MILÁN — Detrás de un exitoso lanzamiento en el competitivo mundo del lifestyle de lujo, hay a menudo una historia personal que sirve de génesis. Es el caso de Aerin Lauder, creadora de la marca que lleva su nombre, quien acaba de presentar su propia plataforma de registro de bodas y regalos, un proyecto gestado a partir de su propia experiencia como novia décadas atrás. Lauder rememora con claridad su paso por los mostradores de Bergdorf Goodman en los noventa, guiada por la legendaria personal shopper Betty Halbreich, y la elección de un vestido de Oscar de la Renta para su enlace. Lo más revelador, sin embargo, es la constancia de su gusto: el juego de vajilla floral rosa de Asprey que seleccionó entonces sigue hoy sobre su mesa, un testimonio de su apuesta por la atemporalidad y la utilidad duradera.

Este recuerdo íntimo es el motor conceptual detrás de la nueva experiencia de registro que la marca Aerin ofrece ahora a través de su sitio web. No se trata solo de una lista de deseos, sino de un curado meticuloso pensado para la novia, la corte nupcial, la madre de la novia y, en esencia, para la construcción del hogar conjunto. La propuesta mezcla piezas de líneas clásicas y neutras —vajilla, cubertería, cristalería— con objetos que invitan a la personalización, como marcos, juegos de mesa o hasta un mueble vanity que puede reconvertirse en escritorio. El punto álgido de la oferta lo constituye la Colección Heirloom (Hereditaria), donde conviven piezas vintage de edición limitada con creaciones made-to-order, como platos con las iniciales de la pareja grabadas, fusionando el lujo contemporáneo con el valor de lo único y传承ado.

La apuesta de Lauder no es una iniciativa aislada, sino el último capítulo de una estrategia de expansión que ha redefinido su negocio más allá de la belleza.
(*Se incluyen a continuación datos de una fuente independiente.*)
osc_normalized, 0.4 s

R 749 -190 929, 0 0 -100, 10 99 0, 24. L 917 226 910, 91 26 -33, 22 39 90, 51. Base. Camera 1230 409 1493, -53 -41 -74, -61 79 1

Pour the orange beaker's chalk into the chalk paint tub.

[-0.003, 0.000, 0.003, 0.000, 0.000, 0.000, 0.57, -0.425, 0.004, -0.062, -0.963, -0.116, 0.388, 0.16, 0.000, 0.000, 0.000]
Hija y nieta de leyendas del sector —su abuela fue Estée Lauder—, la empresaria ha convertido su herencia en una propuesta global de estilo de vida. La colaboración estratégica con Williams-Sonoma Inc. en 2024, que dio lugar a dos colecciones (una para la línea de mesa y otra para el hogar), supuso un antes y un después, especialmente en el ámbito del mobiliario. Ejemplo de ello es su reciente vanity diseñado con la italiana Bonacina, una recreación moderna de un icónico modelo creado para Audrey Hepburn en 1971, tejido en su exclusivo ratán Losanga y disponible en tonos como el azul Zenith, elegido por Lauder para evocar su propio dressing en Palm Beach.

La internacionalización es otra piedra angular de este crecimiento. Si bien el mercado estadounidense sigue siendo el principal en facturación, la presencia de Aerin es ya significativamente global. Su división de belleza cuenta con aproximadamente 950 puntos de venta en todo el mundo, y su desembarco reciente en los grandes almacenes Harrods de Londres es solo un ejemplo. La clave, según reconoce Lauder, reside en una red de licencias y socios estratégicos, como la firma de iluminación Visual Comfort & Co., que amplían su alcance sin necesidad de una infraestructura propia masiva. Incluso sus piezas de porcelana pintada a mano, creadas en el taller milanés de Laboratorio Paravicini en el barrio de 5Vie, subrayan este eclecticismo geográfico y artesanal que nutre el registro.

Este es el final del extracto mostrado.